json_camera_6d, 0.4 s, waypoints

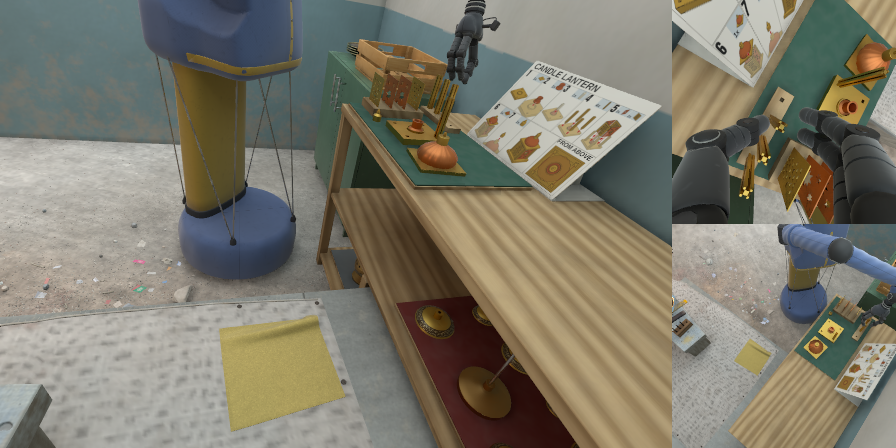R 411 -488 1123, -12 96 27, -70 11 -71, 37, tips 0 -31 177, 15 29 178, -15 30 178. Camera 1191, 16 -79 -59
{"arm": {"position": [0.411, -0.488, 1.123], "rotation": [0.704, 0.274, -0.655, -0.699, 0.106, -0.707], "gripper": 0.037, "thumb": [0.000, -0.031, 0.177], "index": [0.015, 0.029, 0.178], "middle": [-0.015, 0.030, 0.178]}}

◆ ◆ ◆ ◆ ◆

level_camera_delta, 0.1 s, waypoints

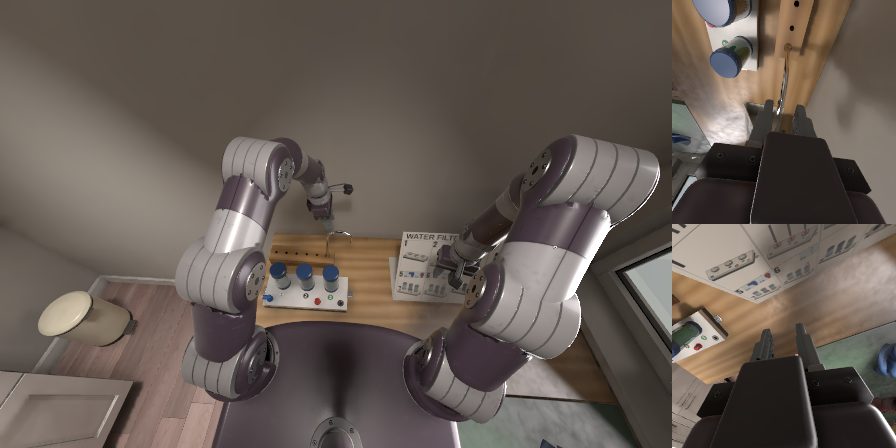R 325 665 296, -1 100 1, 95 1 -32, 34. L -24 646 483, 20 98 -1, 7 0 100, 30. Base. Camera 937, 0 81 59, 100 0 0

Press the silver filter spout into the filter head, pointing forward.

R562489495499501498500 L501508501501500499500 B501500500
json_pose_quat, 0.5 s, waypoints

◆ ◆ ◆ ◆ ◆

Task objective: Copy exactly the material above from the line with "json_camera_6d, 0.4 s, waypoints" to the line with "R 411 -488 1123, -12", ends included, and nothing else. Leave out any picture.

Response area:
json_camera_6d, 0.4 s, waypoints

R 411 -488 1123, -12 96 27, -70 11 -71, 37, tips 0 -31 177, 15 29 178, -15 30 178. Camera 1191, 16 -79 -59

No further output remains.